Ce n’est pas tous les jours qu’une styliste belge prend la tête d’une Maison de mode internationale. Plus rare encore quand il s’agit d’une femme. Pourtant, Meryll Rogge l’a fait. Après un parcours qui l’a menée de Marc Jacobs à New York à Dries Van Noten à Anvers, elle vient d’être nommée Directrice Artistique de la Maison italienne Marni. Un choix audacieux dans un secteur où, malgré une clientèle largement féminine, les hommes restent majoritaires aux postes de pouvoir.

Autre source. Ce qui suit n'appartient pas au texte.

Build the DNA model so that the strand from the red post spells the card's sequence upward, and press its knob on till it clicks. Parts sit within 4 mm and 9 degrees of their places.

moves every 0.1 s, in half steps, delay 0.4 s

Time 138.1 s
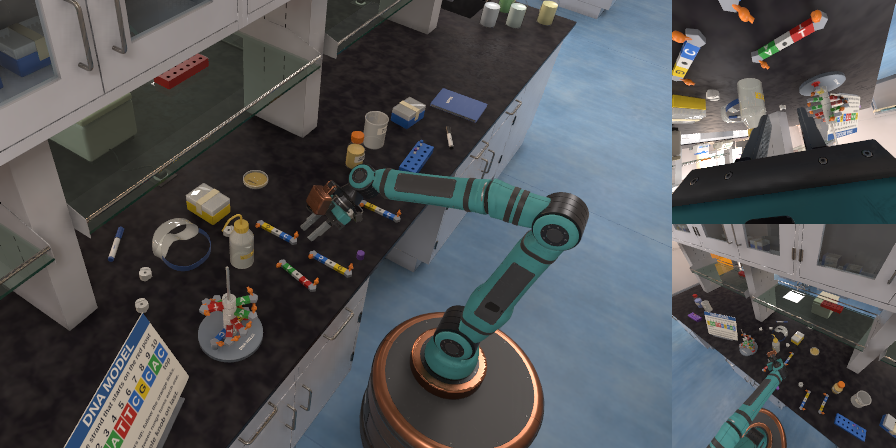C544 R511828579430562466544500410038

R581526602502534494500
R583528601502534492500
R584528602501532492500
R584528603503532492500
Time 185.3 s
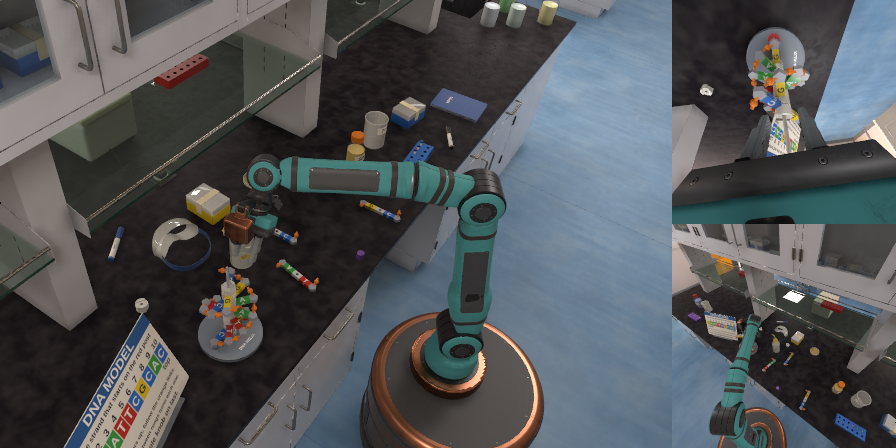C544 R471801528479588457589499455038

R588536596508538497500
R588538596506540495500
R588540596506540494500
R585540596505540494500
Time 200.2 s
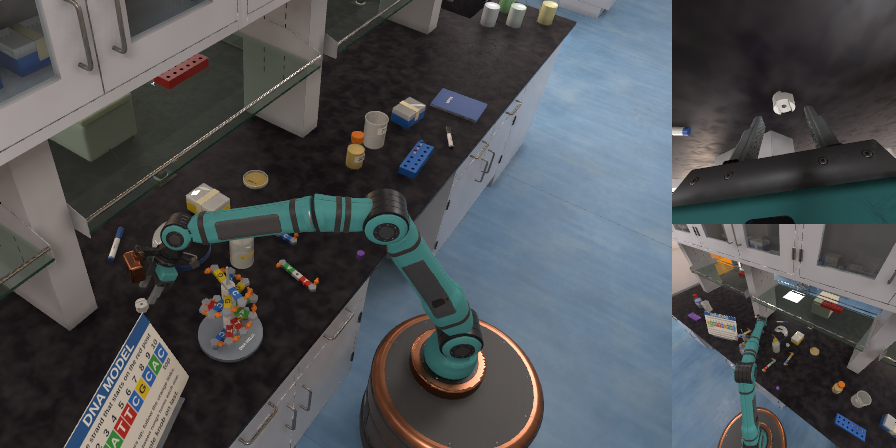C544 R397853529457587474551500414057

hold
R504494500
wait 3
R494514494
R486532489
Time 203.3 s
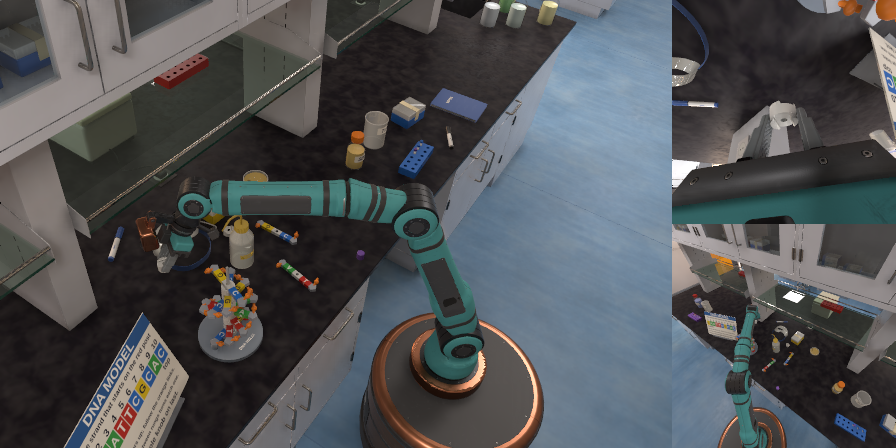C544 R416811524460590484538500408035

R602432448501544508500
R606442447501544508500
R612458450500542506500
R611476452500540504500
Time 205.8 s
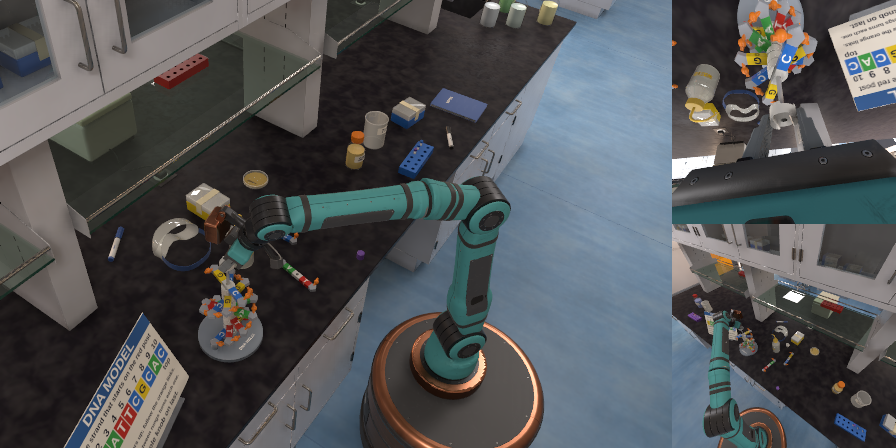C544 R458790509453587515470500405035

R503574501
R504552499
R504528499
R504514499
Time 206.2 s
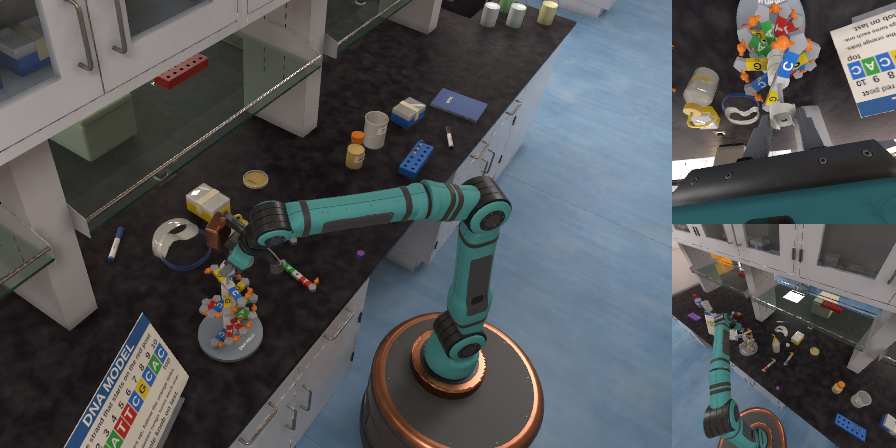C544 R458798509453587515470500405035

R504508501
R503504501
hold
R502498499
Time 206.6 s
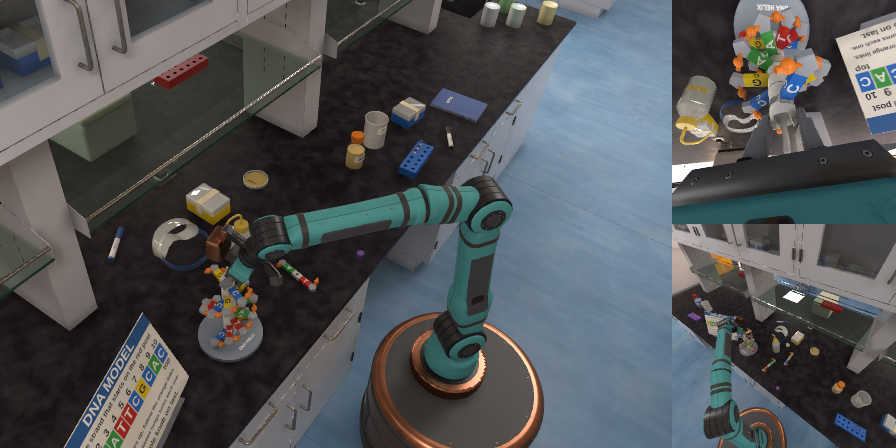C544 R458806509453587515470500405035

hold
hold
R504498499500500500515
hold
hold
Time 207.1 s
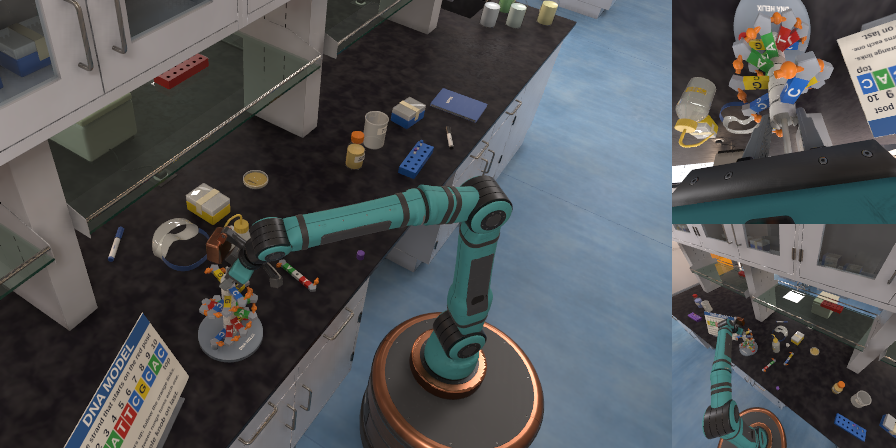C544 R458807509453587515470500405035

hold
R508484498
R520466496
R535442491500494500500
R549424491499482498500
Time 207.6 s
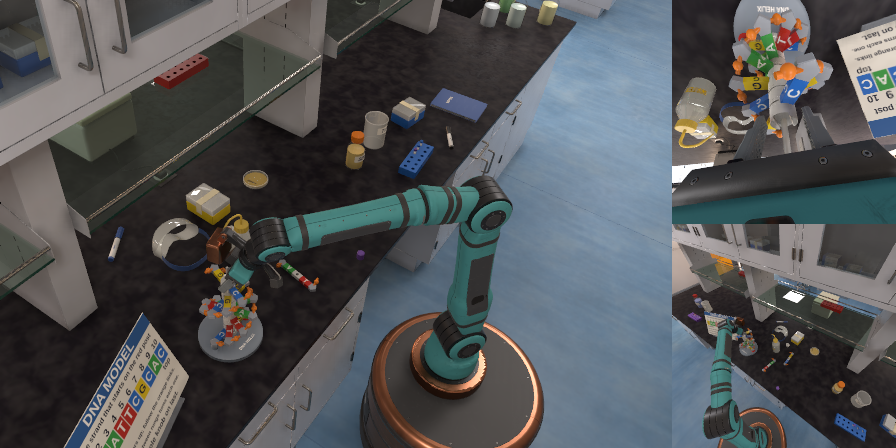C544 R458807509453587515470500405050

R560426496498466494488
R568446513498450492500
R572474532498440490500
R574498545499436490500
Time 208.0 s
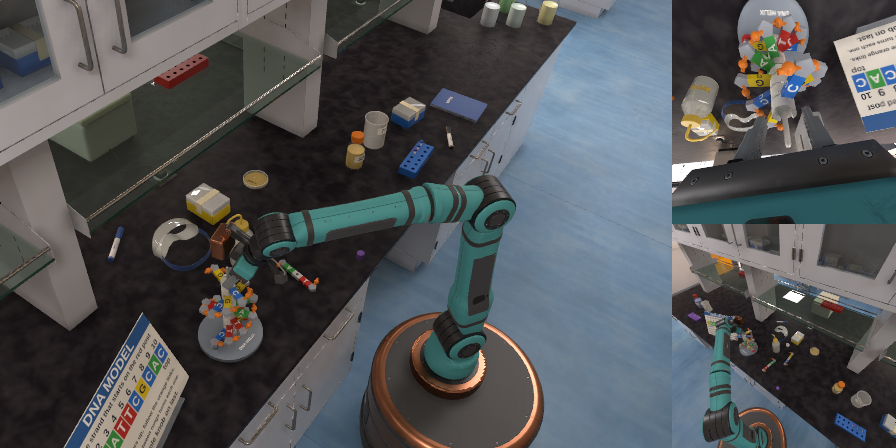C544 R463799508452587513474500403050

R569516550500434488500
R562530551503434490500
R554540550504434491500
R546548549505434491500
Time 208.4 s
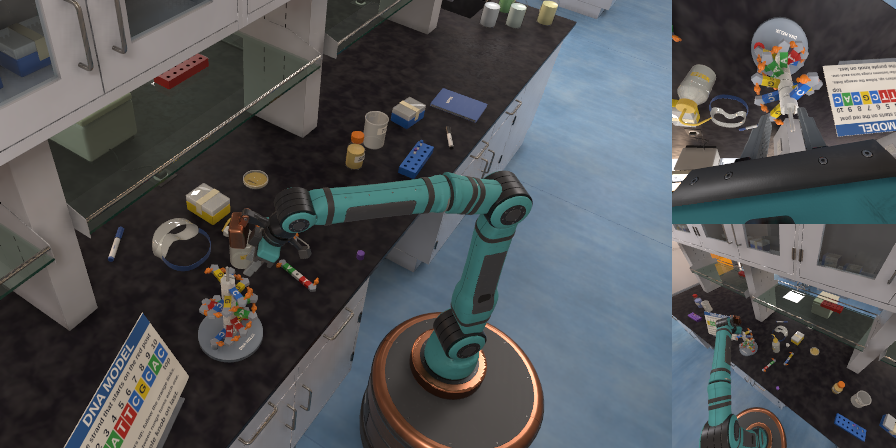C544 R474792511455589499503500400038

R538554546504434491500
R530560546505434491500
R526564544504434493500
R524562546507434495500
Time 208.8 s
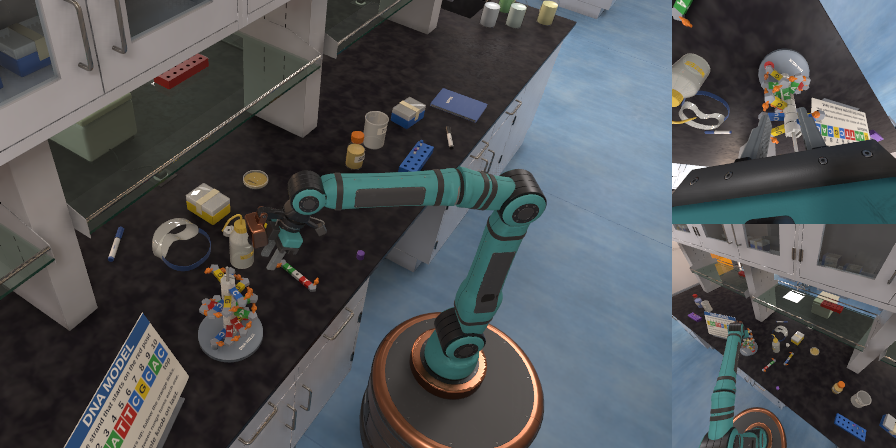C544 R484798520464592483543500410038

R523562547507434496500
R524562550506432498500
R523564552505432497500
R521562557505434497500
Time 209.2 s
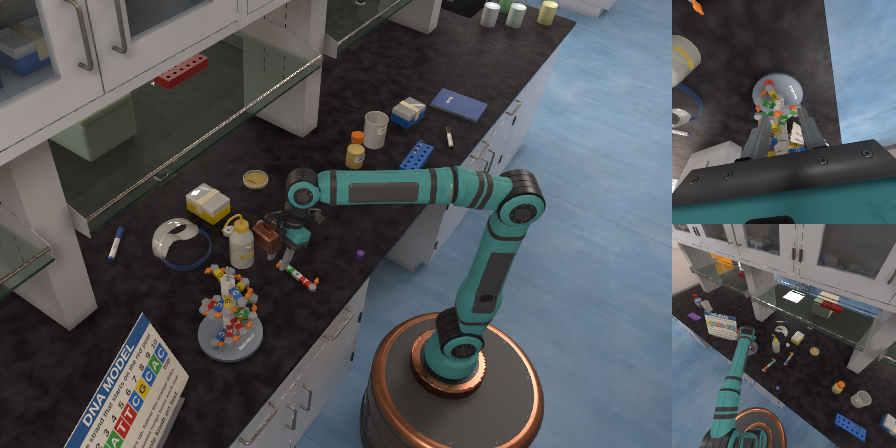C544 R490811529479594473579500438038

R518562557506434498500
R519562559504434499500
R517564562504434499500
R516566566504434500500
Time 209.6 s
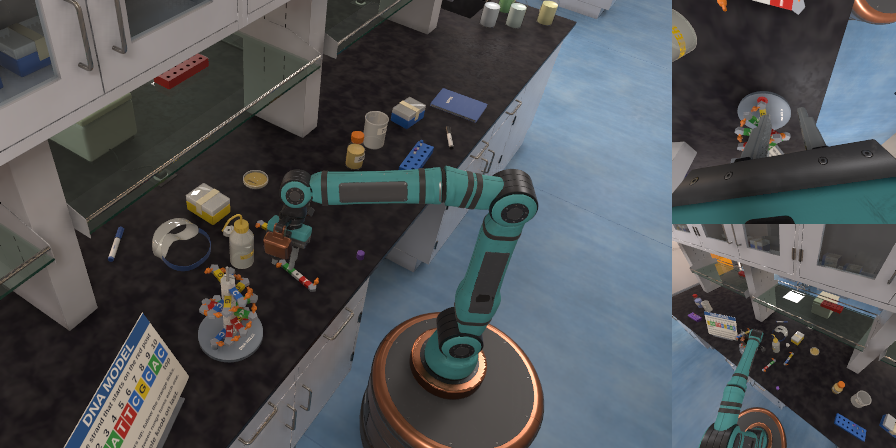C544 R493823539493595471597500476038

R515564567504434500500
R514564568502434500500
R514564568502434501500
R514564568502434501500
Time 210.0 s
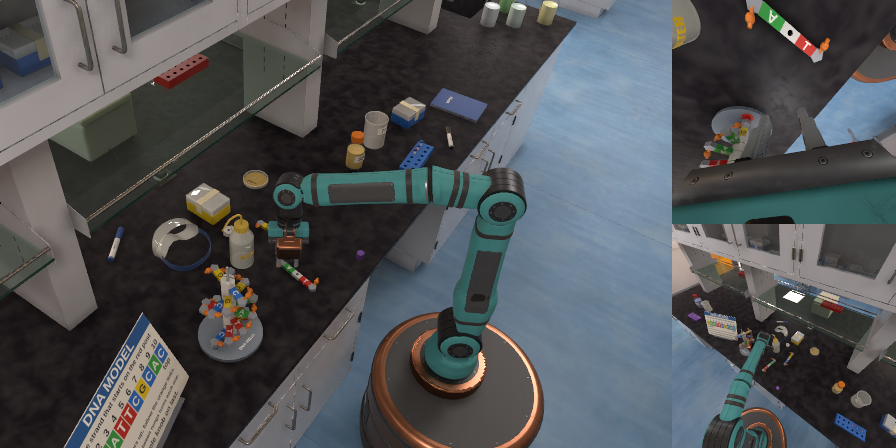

Qui est Meryll Rogge ? Une créatrice au regard affûté, passionnée par l’artisanat, avec une vraie vision et un goût prononcé pour l’inattendu. Son label éponyme, lancé en 2020, incarne tout ce qui a aussi fait le succès de Marni : la couleur, l’émotion et une manière très personnelle de déjouer les attentes. Dans ses collections, on retrouve des imprimés rétro teintés de nostalgie, des silhouettes superposées qui évoquent des vêtements d’une autre époque, revisités par une femme d’aujourd’hui.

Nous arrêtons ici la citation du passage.